Can't define __call__ within __init__?

[Neal Becker]

Simon Brunning wrote:

> On 10 March 2010 13:12, Neal Becker <ndbecker2 at gmail.com> wrote:
>> Want to switch __call__ behavior.  Why doesn't this work?  What is the
>> correct way to write this?
>>
>> class X (object):
>> def __init__(self, i):
>> if i == 0:
>> def __call__ (self):
>> return 0
>> else:
>> def __call_ (self):
>> return 1
>>
>>
>> x = X(0)
>>
>> x()
>> TypeError: 'X' object is not callable
> 
> __call__ is in the __init__ method's local namespace - you need to
> bind it to the class's namespace instead:
> 
>         X.__call__ = __call__
> 
> But this probably isn't what you want either, since all instances of X
> will share the same method.
> 
> What are you trying to do?
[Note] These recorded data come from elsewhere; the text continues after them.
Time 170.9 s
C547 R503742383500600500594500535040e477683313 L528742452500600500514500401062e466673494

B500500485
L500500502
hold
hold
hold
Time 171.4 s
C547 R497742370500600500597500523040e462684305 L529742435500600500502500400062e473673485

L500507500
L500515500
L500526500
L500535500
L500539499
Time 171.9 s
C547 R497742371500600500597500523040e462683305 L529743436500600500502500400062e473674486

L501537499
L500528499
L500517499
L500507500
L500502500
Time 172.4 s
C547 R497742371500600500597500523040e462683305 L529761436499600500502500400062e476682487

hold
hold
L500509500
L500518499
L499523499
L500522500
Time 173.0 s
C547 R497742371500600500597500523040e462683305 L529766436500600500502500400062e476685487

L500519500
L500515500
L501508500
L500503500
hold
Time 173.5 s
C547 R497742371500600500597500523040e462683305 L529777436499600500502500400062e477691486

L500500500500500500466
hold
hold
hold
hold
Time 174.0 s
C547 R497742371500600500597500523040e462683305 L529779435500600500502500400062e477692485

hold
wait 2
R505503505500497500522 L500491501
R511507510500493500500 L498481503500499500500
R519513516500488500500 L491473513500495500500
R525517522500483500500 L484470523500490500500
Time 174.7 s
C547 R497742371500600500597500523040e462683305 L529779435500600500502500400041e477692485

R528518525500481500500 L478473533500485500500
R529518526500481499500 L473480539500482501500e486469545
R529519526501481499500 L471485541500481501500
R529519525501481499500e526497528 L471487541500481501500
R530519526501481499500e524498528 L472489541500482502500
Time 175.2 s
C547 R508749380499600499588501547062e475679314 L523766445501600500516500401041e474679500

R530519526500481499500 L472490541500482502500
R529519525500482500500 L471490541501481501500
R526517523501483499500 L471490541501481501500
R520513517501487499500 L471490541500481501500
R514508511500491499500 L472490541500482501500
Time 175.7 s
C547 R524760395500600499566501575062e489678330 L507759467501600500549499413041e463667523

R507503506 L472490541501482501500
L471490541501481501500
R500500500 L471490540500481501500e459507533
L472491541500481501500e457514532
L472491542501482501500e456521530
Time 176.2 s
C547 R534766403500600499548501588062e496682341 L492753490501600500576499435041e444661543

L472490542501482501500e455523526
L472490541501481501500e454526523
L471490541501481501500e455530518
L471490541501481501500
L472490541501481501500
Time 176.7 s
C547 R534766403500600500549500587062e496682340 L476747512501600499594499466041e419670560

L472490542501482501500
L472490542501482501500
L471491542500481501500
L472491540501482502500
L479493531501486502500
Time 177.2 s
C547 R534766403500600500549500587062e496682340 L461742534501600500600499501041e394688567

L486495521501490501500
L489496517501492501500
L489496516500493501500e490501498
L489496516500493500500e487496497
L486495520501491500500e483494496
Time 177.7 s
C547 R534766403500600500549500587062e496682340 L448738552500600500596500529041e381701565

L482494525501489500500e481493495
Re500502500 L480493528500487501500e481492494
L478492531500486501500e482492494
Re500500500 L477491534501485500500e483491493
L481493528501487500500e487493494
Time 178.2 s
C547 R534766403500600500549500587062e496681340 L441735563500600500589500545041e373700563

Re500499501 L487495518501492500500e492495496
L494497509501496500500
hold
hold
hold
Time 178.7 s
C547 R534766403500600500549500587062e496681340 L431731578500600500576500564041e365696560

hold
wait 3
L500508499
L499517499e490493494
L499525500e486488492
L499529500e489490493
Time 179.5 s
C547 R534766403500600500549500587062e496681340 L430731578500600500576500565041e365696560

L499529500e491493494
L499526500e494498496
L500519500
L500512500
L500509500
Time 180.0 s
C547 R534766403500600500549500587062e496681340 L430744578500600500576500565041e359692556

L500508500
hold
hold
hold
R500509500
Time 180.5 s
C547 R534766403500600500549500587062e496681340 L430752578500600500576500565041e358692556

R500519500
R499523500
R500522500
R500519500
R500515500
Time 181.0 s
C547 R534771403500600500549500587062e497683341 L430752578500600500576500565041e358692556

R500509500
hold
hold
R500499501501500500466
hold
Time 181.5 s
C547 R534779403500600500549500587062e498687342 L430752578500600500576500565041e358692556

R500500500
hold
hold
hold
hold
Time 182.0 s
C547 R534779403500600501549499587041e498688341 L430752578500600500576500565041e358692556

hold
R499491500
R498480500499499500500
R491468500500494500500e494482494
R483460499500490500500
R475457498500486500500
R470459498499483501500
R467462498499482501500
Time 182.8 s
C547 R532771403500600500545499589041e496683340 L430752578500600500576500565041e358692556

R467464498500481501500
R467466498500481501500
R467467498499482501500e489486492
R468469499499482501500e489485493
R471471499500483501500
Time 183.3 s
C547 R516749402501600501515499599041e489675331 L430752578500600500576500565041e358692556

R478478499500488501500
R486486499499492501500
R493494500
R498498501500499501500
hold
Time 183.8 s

In your simple example, you'd be much
> better off with a single __call__ method. But you knew that.
> 

Sorry, a bit early in the morning.  This works:
class X (object):
    def __init__(self, i):
        if i == 0:
            def F (self):
                return 0
        else:
            def F (self):
                return 1
        self.F = F
        
    def __call__ (self):
        return self.F (self)
   

Not sure if there is a more elegant (or compact) way to write this.
Could __call__ be defined directly within __init__?

What I'm trying to do is make a callable whose behavior is switched based on 
some criteria that will be fixed for all calls.  In my example, this will 
ultimately be determined by the setting of a command line switch.